The group of 55 delegates composed of Sunni, Shiite, Kurdish, and other religious representatives from around the country signed an accord June 12 during a two-day meeting that denounced Al Qaeda and vowed to protect holy sites. But it wasn't enough to stop the truck bombing of a Shiite mosque in downtown Baghdad that reportedly killed 87 and injured 200 more. The bombing is the most recent example of the kind of violence between Sunnis and Shiites, although no one had immediately claimed responsibility for it. That attack follows a wave of attacks against mosques recently, including five in Basra – three Sunni and two Shiite – and the second attack on the historic Shiite mosque in Samarra in which the two remaining minarets were virtually destroyed.

The group of religious delegates who met in Baghdad was attempting to stem just this kind of violence. Billed as the Iraqi Inter-Religious Congress, it was the largest number of religious leaders from the broadest geographic base in Iraq to meet in 37 years, American officials in Baghdad say. Many of the 55 delegates, which also included Christians as well as Yazidi, a primarily Kurdish sect in northern Iraq, were themselves some of the "bad actors" who have directed sectarian violence, officials say.

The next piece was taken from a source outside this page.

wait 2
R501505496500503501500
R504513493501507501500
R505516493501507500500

"The biggest miracle of the conference was that it was the first time since the war that these antagonists sat down in a room and had a reasonable dialogue instead of passing out ammunition," says Army Col. Micheal Hoyt, chief chaplain for US forces in Iraq.

Colonel Hoyt says he doesn't want to oversell the significance of the event. Nonetheless, he points to it as a positive sign of the kind of large-scale political reconciliation that could still occur in Iraq.

"If this step hadn't occurred, there wouldn't be any movement in that direction," he says. "This is the foundational step to allow broader reconciliation, at least among religious leaders, many of whom are perpetrators of violence, to begin to move forward."

But at least one US analyst says such meetings have occurred on some level before and while they yield conciliatory rhetoric, that rarely translates into a decrease in violence.

Many of those perpetrating violence, at mosques and elsewhere, don't listen to the clerics, says Bruce Riedel, a senior fellow at the Brookings Institution, a think tank in Washington. "It would be great if this works, but I'm deeply pessimistic at this stage in the civil war that it can be reversed by meetings like this."

Much of the meeting was spent on deciding how the meeting would proceed and included only a little substantive discussion beyond denouncing extremist Sunnis in the form of Al Qaeda and vowing to protect holy sites around the country, Hoyt says. The accord they signed included other broad points around the ideas of free expression of faith, tolerance, and unity.

Hoyt declined to say what the issues of contention that remain are, saying those are negotiating points that will be addressed at the next meeting within the next two months. Media reports from Baghdad indicated that imams from various mosques in Baghdad have recently been encouraging each other to attend one another's mosques for Friday prayer.